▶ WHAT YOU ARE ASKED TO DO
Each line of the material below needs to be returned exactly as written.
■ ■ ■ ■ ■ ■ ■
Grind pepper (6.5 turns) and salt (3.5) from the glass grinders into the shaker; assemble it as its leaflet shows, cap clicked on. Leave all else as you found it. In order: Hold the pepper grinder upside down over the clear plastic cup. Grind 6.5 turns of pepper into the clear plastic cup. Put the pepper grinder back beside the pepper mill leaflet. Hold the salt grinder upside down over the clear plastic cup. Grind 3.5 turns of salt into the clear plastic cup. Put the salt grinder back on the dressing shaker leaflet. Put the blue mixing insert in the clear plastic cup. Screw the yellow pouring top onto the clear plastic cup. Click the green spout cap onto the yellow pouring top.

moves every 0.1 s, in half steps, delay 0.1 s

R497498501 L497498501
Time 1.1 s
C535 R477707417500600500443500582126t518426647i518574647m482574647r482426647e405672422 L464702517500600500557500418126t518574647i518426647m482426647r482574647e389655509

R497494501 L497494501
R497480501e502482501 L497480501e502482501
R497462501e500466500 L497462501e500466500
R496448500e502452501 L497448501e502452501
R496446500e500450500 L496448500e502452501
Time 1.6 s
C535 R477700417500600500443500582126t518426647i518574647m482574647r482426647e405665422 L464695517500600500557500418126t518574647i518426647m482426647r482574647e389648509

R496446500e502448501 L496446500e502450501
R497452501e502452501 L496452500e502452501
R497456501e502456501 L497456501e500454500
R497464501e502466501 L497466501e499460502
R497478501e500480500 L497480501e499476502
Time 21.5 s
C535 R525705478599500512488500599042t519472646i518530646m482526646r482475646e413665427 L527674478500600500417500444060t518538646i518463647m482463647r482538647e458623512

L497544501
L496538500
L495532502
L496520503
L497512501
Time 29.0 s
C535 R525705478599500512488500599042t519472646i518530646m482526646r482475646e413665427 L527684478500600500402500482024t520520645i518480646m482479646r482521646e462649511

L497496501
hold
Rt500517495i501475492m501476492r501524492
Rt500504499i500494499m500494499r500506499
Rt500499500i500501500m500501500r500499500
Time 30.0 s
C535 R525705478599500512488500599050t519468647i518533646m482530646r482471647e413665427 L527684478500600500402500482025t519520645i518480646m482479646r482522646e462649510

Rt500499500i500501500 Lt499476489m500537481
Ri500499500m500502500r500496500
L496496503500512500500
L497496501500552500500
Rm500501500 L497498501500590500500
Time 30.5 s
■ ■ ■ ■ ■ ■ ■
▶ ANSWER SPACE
Grind pepper (6.5 turns) and salt (3.5) from the glass grinders into the shaker; assemble it as its leaflet shows, cap clicked on. Leave all else as you found it. In order: Hold the pepper grinder upside down over the clear plastic cup. Grind 6.5 turns of pepper into the clear plastic cup. Put the pepper grinder back beside the pepper mill leaflet. Hold the salt grinder upside down over the clear plastic cup. Grind 3.5 turns of salt into the clear plastic cup. Put the salt grinder back on the dressing shaker leaflet. Put the blue mixing insert in the clear plastic cup. Screw the yellow pouring top onto the clear plastic cup. Click the green spout cap onto the yellow pouring top.

moves every 0.1 s, in half steps, delay 0.1 s

R497498501 L497498501
Time 1.1 s
C535 R477707417500600500443500582126t518426647i518574647m482574647r482426647e405672422 L464702517500600500557500418126t518574647i518426647m482426647r482574647e389655509

R497494501 L497494501
R497480501e502482501 L497480501e502482501
R497462501e500466500 L497462501e500466500
R496448500e502452501 L497448501e502452501
R496446500e500450500 L496448500e502452501
Time 1.6 s
C535 R477700417500600500443500582126t518426647i518574647m482574647r482426647e405665422 L464695517500600500557500418126t518574647i518426647m482426647r482574647e389648509

R496446500e502448501 L496446500e502450501
R497452501e502452501 L496452500e502452501
R497456501e502456501 L497456501e500454500
R497464501e502466501 L497466501e499460502
R497478501e500480500 L497480501e499476502
Time 21.5 s
C535 R525705478599500512488500599042t519472646i518530646m482526646r482475646e413665427 L527674478500600500417500444060t518538646i518463647m482463647r482538647e458623512

L497544501
L496538500
L495532502
L496520503
L497512501
Time 29.0 s
C535 R525705478599500512488500599042t519472646i518530646m482526646r482475646e413665427 L527684478500600500402500482024t520520645i518480646m482479646r482521646e462649511

L497496501
hold
Rt500517495i501475492m501476492r501524492
Rt500504499i500494499m500494499r500506499
Rt500499500i500501500m500501500r500499500
Time 30.0 s
C535 R525705478599500512488500599050t519468647i518533646m482530646r482471647e413665427 L527684478500600500402500482025t519520645i518480646m482479646r482522646e462649510

Rt500499500i500501500 Lt499476489m500537481
Ri500499500m500502500r500496500
L496496503500512500500
L497496501500552500500
Rm500501500 L497498501500590500500
Time 30.5 s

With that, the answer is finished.